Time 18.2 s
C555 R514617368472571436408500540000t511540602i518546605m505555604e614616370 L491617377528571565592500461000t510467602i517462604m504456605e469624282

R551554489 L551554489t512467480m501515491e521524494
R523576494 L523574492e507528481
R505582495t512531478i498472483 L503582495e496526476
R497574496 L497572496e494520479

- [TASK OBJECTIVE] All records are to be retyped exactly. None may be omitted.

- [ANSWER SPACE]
Time 18.2 s
C555 R514617368472571436408500540000t511540602i518546605m505555604e614616370 L491617377528571565592500461000t510467602i517462604m504456605e469624282

R551554489 L551554489t512467480m501515491e521524494
R523576494 L523574492e507528481
R505582495t512531478i498472483 L503582495e496526476
R497574496 L497572496e494520479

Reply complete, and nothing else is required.